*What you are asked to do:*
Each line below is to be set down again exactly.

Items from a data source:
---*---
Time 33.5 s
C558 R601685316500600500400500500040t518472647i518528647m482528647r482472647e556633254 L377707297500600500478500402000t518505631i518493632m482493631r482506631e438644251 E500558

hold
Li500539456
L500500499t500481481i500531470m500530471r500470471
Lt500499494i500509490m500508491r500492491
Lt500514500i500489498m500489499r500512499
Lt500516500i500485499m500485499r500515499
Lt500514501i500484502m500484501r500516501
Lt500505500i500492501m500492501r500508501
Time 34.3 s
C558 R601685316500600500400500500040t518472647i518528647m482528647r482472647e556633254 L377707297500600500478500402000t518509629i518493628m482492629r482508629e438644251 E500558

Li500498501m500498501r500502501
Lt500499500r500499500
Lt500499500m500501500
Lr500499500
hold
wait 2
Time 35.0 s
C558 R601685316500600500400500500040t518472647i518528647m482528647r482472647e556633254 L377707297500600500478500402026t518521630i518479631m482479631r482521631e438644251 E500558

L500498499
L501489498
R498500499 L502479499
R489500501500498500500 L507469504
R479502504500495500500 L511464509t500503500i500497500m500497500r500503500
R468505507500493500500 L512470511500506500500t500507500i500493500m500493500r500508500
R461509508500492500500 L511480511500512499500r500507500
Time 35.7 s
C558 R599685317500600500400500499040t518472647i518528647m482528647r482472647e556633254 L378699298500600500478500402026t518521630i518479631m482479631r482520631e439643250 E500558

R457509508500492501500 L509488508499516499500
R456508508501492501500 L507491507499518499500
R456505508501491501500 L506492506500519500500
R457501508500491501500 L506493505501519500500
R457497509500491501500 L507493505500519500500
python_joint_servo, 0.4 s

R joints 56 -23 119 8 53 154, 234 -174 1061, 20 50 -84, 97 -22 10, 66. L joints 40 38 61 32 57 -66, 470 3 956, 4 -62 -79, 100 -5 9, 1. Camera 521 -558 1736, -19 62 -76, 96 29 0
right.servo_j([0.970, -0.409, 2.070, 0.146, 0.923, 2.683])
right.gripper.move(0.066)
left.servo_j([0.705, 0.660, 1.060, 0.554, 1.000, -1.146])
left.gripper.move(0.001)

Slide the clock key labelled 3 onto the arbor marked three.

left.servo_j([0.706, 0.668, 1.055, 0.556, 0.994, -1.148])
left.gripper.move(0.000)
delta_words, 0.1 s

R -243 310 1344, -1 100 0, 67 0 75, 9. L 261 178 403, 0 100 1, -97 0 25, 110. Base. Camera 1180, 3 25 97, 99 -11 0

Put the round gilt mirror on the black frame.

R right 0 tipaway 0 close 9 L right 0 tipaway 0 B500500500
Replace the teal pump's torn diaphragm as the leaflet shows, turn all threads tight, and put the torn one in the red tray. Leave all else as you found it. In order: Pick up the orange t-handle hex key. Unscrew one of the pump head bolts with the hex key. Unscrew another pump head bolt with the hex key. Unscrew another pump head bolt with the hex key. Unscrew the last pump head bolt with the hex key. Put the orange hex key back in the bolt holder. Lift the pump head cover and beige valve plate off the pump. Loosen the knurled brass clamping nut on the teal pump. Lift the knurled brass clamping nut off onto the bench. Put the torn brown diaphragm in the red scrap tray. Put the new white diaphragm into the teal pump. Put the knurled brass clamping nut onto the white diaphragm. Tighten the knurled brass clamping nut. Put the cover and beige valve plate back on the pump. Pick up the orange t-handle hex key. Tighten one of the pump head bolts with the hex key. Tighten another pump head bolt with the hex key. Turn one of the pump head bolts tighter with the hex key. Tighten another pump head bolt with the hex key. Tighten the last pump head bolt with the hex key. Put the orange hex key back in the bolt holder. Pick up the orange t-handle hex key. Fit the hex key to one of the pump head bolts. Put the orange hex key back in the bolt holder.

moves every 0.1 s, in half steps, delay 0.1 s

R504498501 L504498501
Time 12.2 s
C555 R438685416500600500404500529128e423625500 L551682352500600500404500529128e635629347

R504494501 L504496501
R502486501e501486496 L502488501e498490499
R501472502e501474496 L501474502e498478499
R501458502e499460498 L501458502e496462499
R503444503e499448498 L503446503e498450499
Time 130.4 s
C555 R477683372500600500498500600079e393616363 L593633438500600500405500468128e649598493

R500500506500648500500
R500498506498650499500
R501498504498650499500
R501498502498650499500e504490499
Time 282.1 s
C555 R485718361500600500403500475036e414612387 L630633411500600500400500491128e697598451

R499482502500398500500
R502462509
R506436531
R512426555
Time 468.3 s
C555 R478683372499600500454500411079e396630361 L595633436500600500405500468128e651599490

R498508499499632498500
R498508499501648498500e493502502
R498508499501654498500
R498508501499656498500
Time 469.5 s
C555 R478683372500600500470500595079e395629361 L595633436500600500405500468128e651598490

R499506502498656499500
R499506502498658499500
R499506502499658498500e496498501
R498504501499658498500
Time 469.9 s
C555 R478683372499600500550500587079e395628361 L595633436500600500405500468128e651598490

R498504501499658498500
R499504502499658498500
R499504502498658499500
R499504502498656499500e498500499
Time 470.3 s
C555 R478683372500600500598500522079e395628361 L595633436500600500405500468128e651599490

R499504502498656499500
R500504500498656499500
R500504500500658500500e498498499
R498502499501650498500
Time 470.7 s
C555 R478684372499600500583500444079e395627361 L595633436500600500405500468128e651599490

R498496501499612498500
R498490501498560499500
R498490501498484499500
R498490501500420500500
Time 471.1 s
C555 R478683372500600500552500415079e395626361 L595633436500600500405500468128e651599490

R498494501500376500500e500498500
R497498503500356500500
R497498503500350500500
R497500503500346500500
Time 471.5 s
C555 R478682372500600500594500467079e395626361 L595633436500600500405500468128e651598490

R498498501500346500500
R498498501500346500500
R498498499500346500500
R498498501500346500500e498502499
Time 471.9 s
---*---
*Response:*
Time 33.5 s
C558 R601685316500600500400500500040t518472647i518528647m482528647r482472647e556633254 L377707297500600500478500402000t518505631i518493632m482493631r482506631e438644251 E500558

hold
Li500539456
L500500499t500481481i500531470m500530471r500470471
Lt500499494i500509490m500508491r500492491
Lt500514500i500489498m500489499r500512499
Lt500516500i500485499m500485499r500515499
Lt500514501i500484502m500484501r500516501
Lt500505500i500492501m500492501r500508501
Time 34.3 s
C558 R601685316500600500400500500040t518472647i518528647m482528647r482472647e556633254 L377707297500600500478500402000t518509629i518493628m482492629r482508629e438644251 E500558

Li500498501m500498501r500502501
Lt500499500r500499500
Lt500499500m500501500
Lr500499500
hold
wait 2
Time 35.0 s
C558 R601685316500600500400500500040t518472647i518528647m482528647r482472647e556633254 L377707297500600500478500402026t518521630i518479631m482479631r482521631e438644251 E500558

L500498499
L501489498
R498500499 L502479499
R489500501500498500500 L507469504
R479502504500495500500 L511464509t500503500i500497500m500497500r500503500
R468505507500493500500 L512470511500506500500t500507500i500493500m500493500r500508500
R461509508500492500500 L511480511500512499500r500507500
Time 35.7 s
C558 R599685317500600500400500499040t518472647i518528647m482528647r482472647e556633254 L378699298500600500478500402026t518521630i518479631m482479631r482520631e439643250 E500558

R457509508500492501500 L509488508499516499500
R456508508501492501500 L507491507499518499500
R456505508501491501500 L506492506500519500500
R457501508500491501500 L506493505501519500500
R457497509500491501500 L507493505500519500500
python_joint_servo, 0.4 s

R joints 56 -23 119 8 53 154, 234 -174 1061, 20 50 -84, 97 -22 10, 66. L joints 40 38 61 32 57 -66, 470 3 956, 4 -62 -79, 100 -5 9, 1. Camera 521 -558 1736, -19 62 -76, 96 29 0
right.servo_j([0.970, -0.409, 2.070, 0.146, 0.923, 2.683])
right.gripper.move(0.066)
left.servo_j([0.705, 0.660, 1.060, 0.554, 1.000, -1.146])
left.gripper.move(0.001)

Slide the clock key labelled 3 onto the arbor marked three.

left.servo_j([0.706, 0.668, 1.055, 0.556, 0.994, -1.148])
left.gripper.move(0.000)
delta_words, 0.1 s

R -243 310 1344, -1 100 0, 67 0 75, 9. L 261 178 403, 0 100 1, -97 0 25, 110. Base. Camera 1180, 3 25 97, 99 -11 0

Put the round gilt mirror on the black frame.

R right 0 tipaway 0 close 9 L right 0 tipaway 0 B500500500
Replace the teal pump's torn diaphragm as the leaflet shows, turn all threads tight, and put the torn one in the red tray. Leave all else as you found it. In order: Pick up the orange t-handle hex key. Unscrew one of the pump head bolts with the hex key. Unscrew another pump head bolt with the hex key. Unscrew another pump head bolt with the hex key. Unscrew the last pump head bolt with the hex key. Put the orange hex key back in the bolt holder. Lift the pump head cover and beige valve plate off the pump. Loosen the knurled brass clamping nut on the teal pump. Lift the knurled brass clamping nut off onto the bench. Put the torn brown diaphragm in the red scrap tray. Put the new white diaphragm into the teal pump. Put the knurled brass clamping nut onto the white diaphragm. Tighten the knurled brass clamping nut. Put the cover and beige valve plate back on the pump. Pick up the orange t-handle hex key. Tighten one of the pump head bolts with the hex key. Tighten another pump head bolt with the hex key. Turn one of the pump head bolts tighter with the hex key. Tighten another pump head bolt with the hex key. Tighten the last pump head bolt with the hex key. Put the orange hex key back in the bolt holder. Pick up the orange t-handle hex key. Fit the hex key to one of the pump head bolts. Put the orange hex key back in the bolt holder.

moves every 0.1 s, in half steps, delay 0.1 s

R504498501 L504498501
Time 12.2 s
C555 R438685416500600500404500529128e423625500 L551682352500600500404500529128e635629347

R504494501 L504496501
R502486501e501486496 L502488501e498490499
R501472502e501474496 L501474502e498478499
R501458502e499460498 L501458502e496462499
R503444503e499448498 L503446503e498450499
Time 130.4 s
C555 R477683372500600500498500600079e393616363 L593633438500600500405500468128e649598493

R500500506500648500500
R500498506498650499500
R501498504498650499500
R501498502498650499500e504490499
Time 282.1 s
C555 R485718361500600500403500475036e414612387 L630633411500600500400500491128e697598451

R499482502500398500500
R502462509
R506436531
R512426555
Time 468.3 s
C555 R478683372499600500454500411079e396630361 L595633436500600500405500468128e651599490

R498508499499632498500
R498508499501648498500e493502502
R498508499501654498500
R498508501499656498500
Time 469.5 s
C555 R478683372500600500470500595079e395629361 L595633436500600500405500468128e651598490

R499506502498656499500
R499506502498658499500
R499506502499658498500e496498501
R498504501499658498500
Time 469.9 s
C555 R478683372499600500550500587079e395628361 L595633436500600500405500468128e651598490

R498504501499658498500
R499504502499658498500
R499504502498658499500
R499504502498656499500e498500499
Time 470.3 s
C555 R478683372500600500598500522079e395628361 L595633436500600500405500468128e651599490

R499504502498656499500
R500504500498656499500
R500504500500658500500e498498499
R498502499501650498500
Time 470.7 s
C555 R478684372499600500583500444079e395627361 L595633436500600500405500468128e651599490

R498496501499612498500
R498490501498560499500
R498490501498484499500
R498490501500420500500
Time 471.1 s
C555 R478683372500600500552500415079e395626361 L595633436500600500405500468128e651599490

R498494501500376500500e500498500
R497498503500356500500
R497498503500350500500
R497500503500346500500
Time 471.5 s
C555 R478682372500600500594500467079e395626361 L595633436500600500405500468128e651598490

R498498501500346500500
R498498501500346500500
R498498499500346500500
R498498501500346500500e498502499
Time 471.9 s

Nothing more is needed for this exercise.